Related to the previous post on the static verification of transformations, now Elena explains how to check the quality of your executable UML models for instance written using the recent “Foundational Subset for Executable UML Models” (fUML) standard we have presented  and summarized here before

Given the increasing importance of executable models, the existence of methods to verify the correctness of such models is becoming crucial (especially when you think that one of the MDD goals is to be able to generate code from those models so if the models are wrong, then, well the code would be useless).

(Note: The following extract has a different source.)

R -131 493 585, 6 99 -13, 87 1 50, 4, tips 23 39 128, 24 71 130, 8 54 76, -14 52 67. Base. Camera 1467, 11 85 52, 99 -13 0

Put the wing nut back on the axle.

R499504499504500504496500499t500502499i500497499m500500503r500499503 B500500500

We have developed some lightweight verification techniques (check this paper, to be presented at ER 2011 conference and co-authored by Elena Planas, Jordi Cabot and Cristina Gómez) for executable models. Why lightweight? Simply we believe it’s better to provide some useful information today than a more complete one in two years (time that takes to verify your model using other dynamic approaches for non-trivial scenarios 🙂 )

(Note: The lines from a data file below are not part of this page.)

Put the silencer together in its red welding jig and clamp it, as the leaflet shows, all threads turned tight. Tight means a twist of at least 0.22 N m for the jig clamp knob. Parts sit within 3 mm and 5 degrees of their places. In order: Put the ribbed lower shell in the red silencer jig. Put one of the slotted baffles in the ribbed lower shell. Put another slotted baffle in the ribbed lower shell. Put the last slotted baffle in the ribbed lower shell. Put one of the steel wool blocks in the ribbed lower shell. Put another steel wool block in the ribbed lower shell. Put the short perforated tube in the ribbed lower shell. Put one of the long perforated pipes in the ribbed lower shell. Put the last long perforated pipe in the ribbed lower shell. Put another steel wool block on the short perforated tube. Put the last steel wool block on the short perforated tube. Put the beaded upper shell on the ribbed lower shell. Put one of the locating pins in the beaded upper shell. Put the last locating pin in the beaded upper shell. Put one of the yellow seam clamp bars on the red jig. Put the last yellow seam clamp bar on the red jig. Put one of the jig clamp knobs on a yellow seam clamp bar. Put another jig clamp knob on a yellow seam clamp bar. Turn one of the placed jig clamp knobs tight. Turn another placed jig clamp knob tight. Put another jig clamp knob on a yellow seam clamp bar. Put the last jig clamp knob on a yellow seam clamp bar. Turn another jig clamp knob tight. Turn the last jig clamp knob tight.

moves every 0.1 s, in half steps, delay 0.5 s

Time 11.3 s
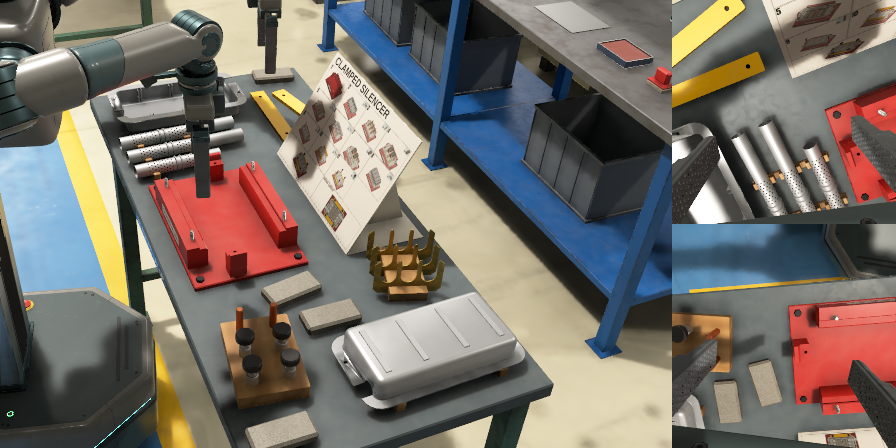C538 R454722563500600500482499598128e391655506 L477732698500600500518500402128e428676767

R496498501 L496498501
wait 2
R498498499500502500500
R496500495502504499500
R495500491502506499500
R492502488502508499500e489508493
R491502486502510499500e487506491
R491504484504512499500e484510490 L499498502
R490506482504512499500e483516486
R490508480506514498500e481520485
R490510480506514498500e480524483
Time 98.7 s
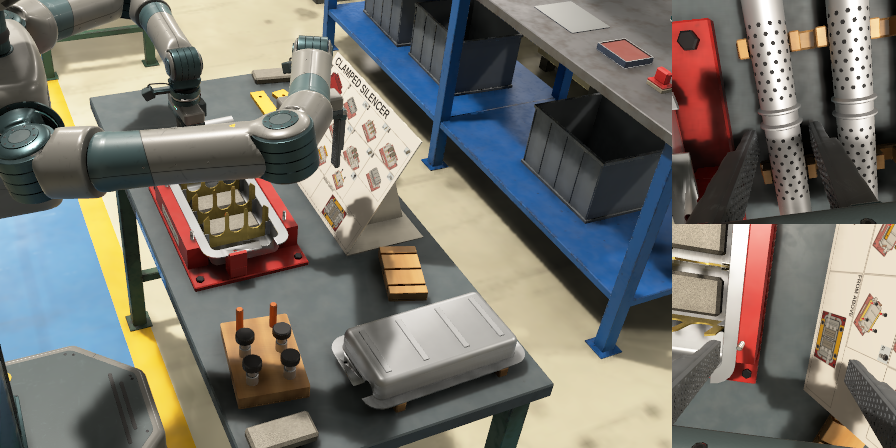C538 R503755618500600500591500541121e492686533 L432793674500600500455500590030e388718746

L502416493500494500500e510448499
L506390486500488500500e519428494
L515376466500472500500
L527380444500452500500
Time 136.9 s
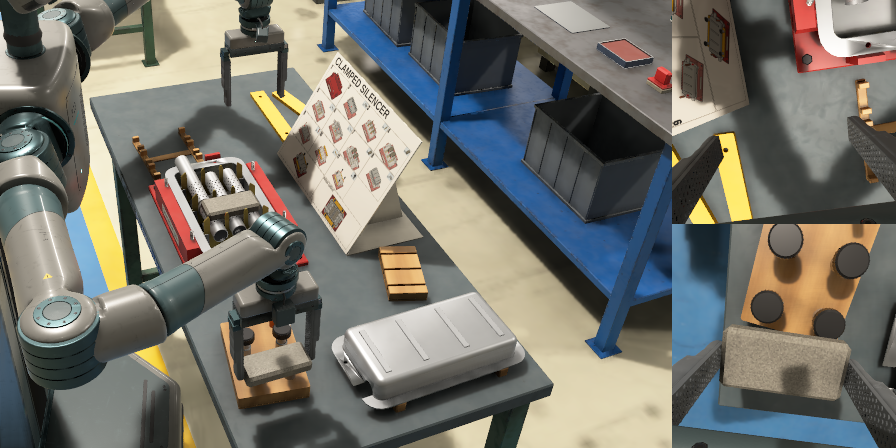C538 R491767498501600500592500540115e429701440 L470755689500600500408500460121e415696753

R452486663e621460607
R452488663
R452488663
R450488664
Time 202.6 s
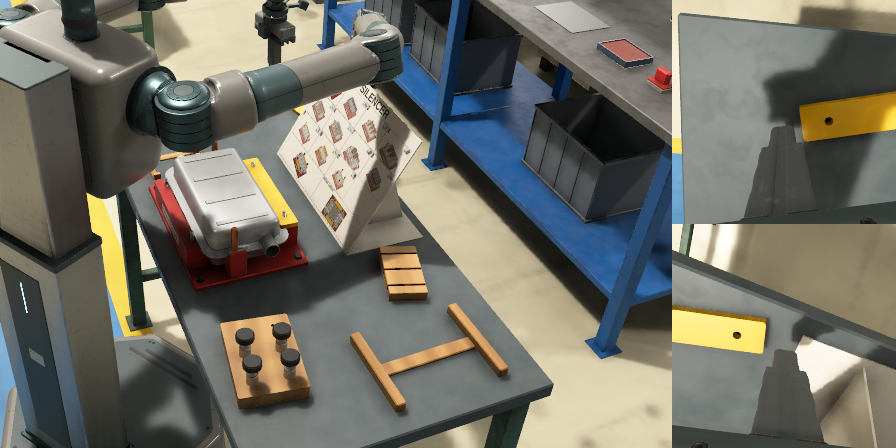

Our method focuses on the verification of the strong executability correctness property of action-based operations specified in Alf Action Language. We consider an operation is strongly executable if it is always successfully executed, i.e. if every time we execute the operation (whatever values are given as arguments for its parameters), the effect of the actions included in the operation evolves the initial state of the system to a new system state that satisfies all integrity constraints of the structural model. This is one of the most fundamental correctness properties for behavioural specifications. When we know that all operations are strongly executable, we can avoid checking at the end of each operation execution if all constraints are satisfied which improves the efficiency of the system.

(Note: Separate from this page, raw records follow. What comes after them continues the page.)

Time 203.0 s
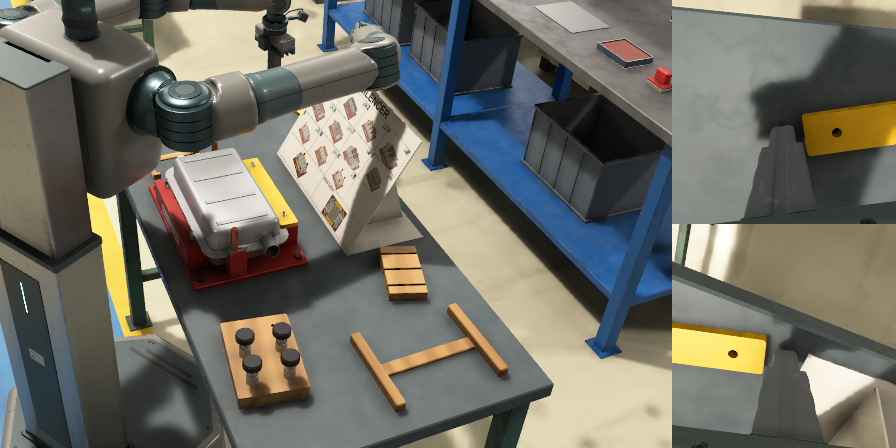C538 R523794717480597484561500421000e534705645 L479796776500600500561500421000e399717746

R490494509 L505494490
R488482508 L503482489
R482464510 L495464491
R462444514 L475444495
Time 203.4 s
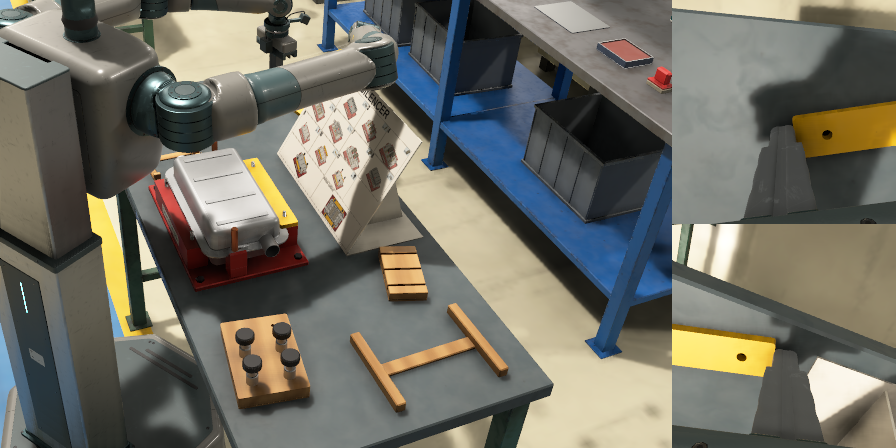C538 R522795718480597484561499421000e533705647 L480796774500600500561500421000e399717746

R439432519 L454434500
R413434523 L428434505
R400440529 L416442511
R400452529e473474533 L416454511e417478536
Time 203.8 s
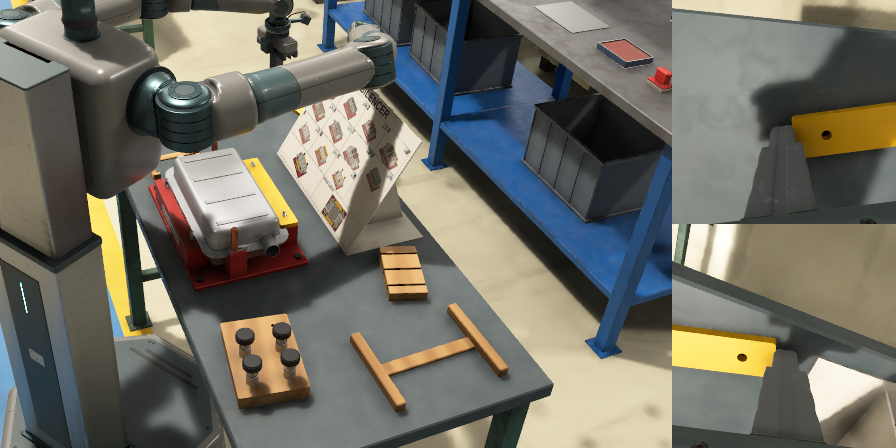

As an example, consider the operation “newProduct” (which creates a new product in the system) according to the class diagram and integrity constraints showed in Figure 1:


(1) activity newProduct (in code:String, in price:Real, in specialPrice:Real, 
     in description:String, in substitutedProducts:Product[0..*]){
(2)   p = new Product();
(3)   p.code = code;
(4)   p.price = price;
(5)   p.specialPrice = specialPrice;
(6)   p.description = description;
(7)   for (i in 1.. substitutedProducts->size()) {
(8)     CanBeSubstitutedBy.createLink(p1=>self,p2=>substitutedProducts[i]);
(9)   }
(10) }

Operation “newProduct” is not strongly executable since, every time it is executed, several errors may arise:

  • Error 1: The productPrimaryKey constraint may be violated when the attribute code of the new product is initialized (line (3) of “newProduct”).
  • Error 2: The specialPrice constraint may be violated when the attribute specialPrice is initialized with a value greater than price (line (5) of “newProduct”).
  • Error 3: The symmetricAssociation constraint may be violated if the symmetric link between the product and the substituted product is not created.

A relevant feature of our method is the feedback it provides: it returns either a positive answer (meaning that the operation is strongly executable) or a corrective feedback otherwise. This corrective feedback consists in a set of actions and conditions that should be added to the operation in order to make it strongly executable.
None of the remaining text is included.